堀米ゆず子 J.S.バッハ−ブラームス・プロジェクト2
○2012年3月31日(土)18:00〜20:05
○フィリアホール
○2階R列9番(2階上手サイド、ステージの真上)
○バッハ「トリオ・ソナタニ短調」BWV527(V=堀米ゆず子、Va=ロジャー・チェイス、Vc=宮田大)
同「同変ホ長調」BWV525(V=山口裕之、Va=小倉幸子、Vc=辻本玲)
ブラームス「弦楽六重奏曲第1番変ロ長調」Op18(V=堀米ゆず子、山口裕之、Va=ロジャー・チェイス、小倉幸子、Vc=宮田大、辻本玲)(約33分、第1楽章提示部のみ繰り返し実施せず)
同「ヴァイオリン・ソナタ第3番ニ短調」Op108(V=堀米ゆず子、P=坂野伊都子)(約20分)
バッハ「無伴奏ヴァイオリン・パルティータ第2番ニ短調」BWV1004より「シャコンヌ」(約12分)

ミューズはお酒とおしゃべりがお好き?

 堀米さんは近年横浜市青葉台のフィリアホールに定期的に出演されているが、そのプログラムはいつも意欲的、いや刺激的と言った方がふさわしいだろう。
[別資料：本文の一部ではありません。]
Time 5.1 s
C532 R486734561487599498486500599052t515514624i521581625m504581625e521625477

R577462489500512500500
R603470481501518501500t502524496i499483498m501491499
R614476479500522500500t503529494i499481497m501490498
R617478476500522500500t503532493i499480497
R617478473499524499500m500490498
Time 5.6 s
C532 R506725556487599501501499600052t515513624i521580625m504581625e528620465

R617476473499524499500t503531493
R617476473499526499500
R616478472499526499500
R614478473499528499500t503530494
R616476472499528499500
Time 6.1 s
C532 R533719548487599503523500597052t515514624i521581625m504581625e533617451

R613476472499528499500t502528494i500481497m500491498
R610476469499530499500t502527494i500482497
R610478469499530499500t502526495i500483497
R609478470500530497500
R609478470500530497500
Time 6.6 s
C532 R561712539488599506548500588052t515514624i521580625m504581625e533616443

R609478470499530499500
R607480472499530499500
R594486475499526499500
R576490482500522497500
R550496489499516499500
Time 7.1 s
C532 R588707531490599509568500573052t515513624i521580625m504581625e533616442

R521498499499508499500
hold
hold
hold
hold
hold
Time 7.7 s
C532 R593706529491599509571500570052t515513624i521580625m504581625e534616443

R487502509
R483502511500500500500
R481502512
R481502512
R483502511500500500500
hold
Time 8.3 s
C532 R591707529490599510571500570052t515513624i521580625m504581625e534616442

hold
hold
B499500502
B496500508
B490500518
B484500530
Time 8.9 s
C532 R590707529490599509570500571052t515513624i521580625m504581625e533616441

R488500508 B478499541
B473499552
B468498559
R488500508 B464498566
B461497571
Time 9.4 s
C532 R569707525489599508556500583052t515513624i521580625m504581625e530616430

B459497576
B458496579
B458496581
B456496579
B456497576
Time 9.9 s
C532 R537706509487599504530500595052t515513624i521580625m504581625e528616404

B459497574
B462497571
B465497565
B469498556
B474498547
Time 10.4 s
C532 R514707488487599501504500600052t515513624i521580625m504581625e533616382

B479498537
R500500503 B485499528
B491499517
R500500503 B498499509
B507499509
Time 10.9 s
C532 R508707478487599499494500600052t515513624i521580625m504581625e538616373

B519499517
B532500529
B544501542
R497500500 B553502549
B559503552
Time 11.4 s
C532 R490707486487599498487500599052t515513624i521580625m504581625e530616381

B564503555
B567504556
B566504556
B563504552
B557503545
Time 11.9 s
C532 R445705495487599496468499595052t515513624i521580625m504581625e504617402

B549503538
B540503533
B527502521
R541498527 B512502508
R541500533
2007〜2009年にかけてエル・バシャと三大Bのベートーヴェンのヴァイオリン・ソナタを全曲演奏(第2回の様子はこちらからどうぞ)し、今シーズンはベートーヴェンを挟むようにもう二人のB、バッハとブラームスをセットにしたプログラムを始めた。残念ながら昨年10月の第1回は聴けなかったので、今回こそはと意気込んで会場へ。ほぼ満席の入り。
 堀米さんは少しクリーム色の混じった白一色のドレスで、文字通りミューズがステージに舞い降りた雰囲気。

(以下はご本人たちの実際の姿とは関係なく、あくまで演奏を聴いている間の筆者の妄想を中心に書きますので、あらかじめご了承下さい。)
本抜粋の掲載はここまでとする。